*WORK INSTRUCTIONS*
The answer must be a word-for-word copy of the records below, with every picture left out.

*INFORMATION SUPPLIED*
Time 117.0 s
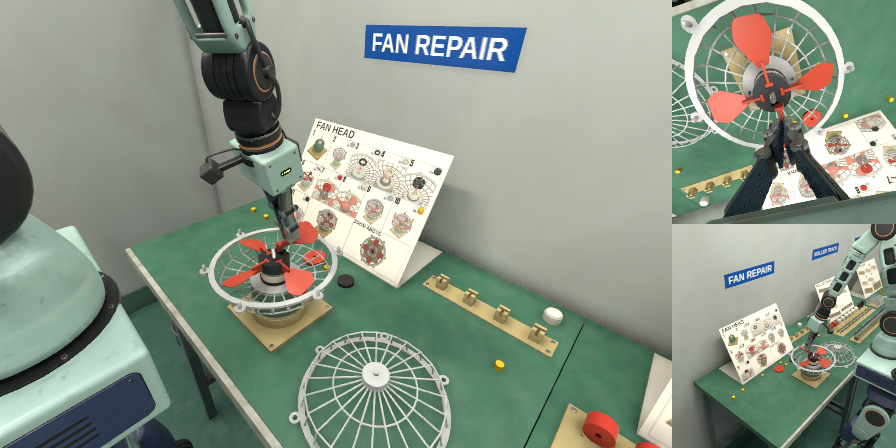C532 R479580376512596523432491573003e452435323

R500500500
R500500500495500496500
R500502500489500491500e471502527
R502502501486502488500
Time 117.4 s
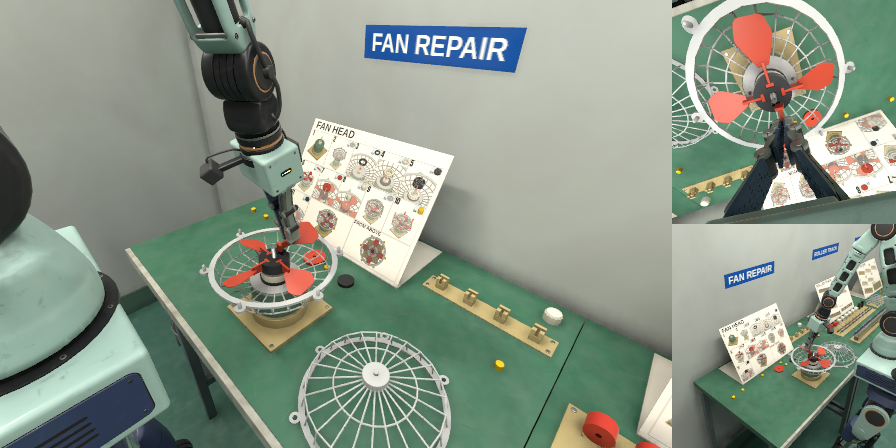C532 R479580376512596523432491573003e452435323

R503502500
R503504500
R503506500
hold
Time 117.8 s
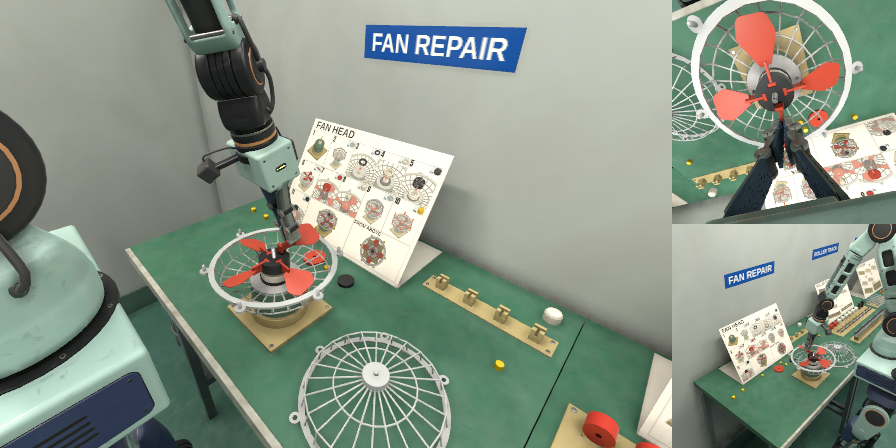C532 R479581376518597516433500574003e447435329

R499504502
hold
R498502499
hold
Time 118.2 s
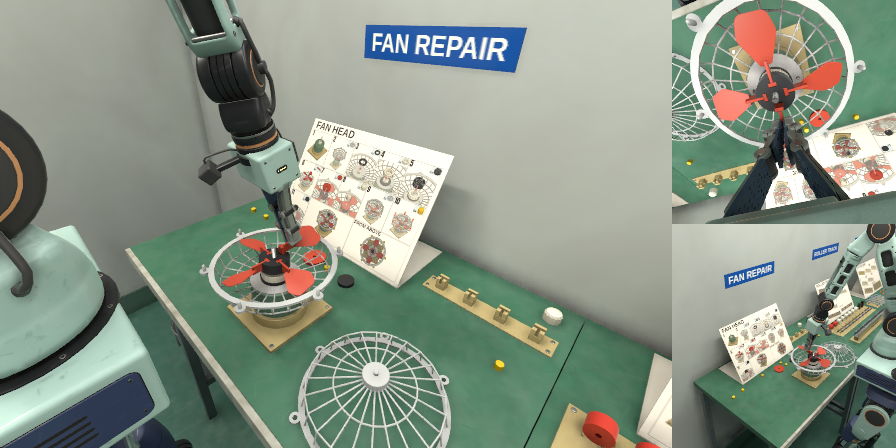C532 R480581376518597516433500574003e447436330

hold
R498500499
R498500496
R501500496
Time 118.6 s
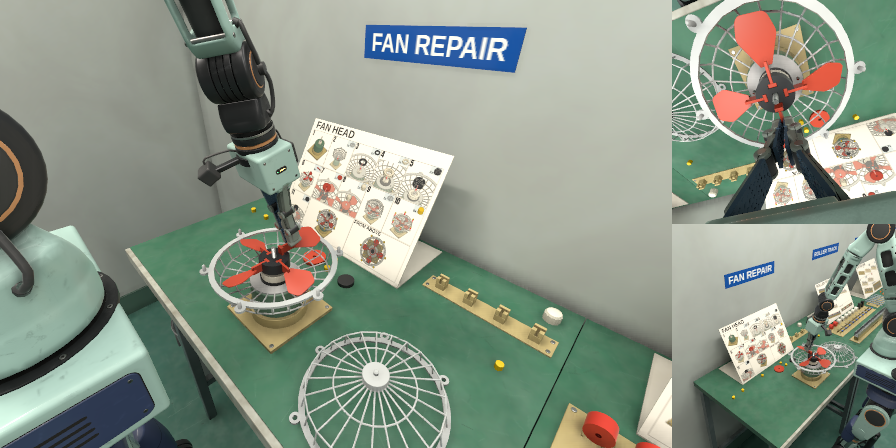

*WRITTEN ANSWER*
Time 117.0 s
C532 R479580376512596523432491573003e452435323

R500500500
R500500500495500496500
R500502500489500491500e471502527
R502502501486502488500
Time 117.4 s
C532 R479580376512596523432491573003e452435323

R503502500
R503504500
R503506500
hold
Time 117.8 s
C532 R479581376518597516433500574003e447435329

R499504502
hold
R498502499
hold
Time 118.2 s
C532 R480581376518597516433500574003e447436330

hold
R498500499
R498500496
R501500496
Time 118.6 s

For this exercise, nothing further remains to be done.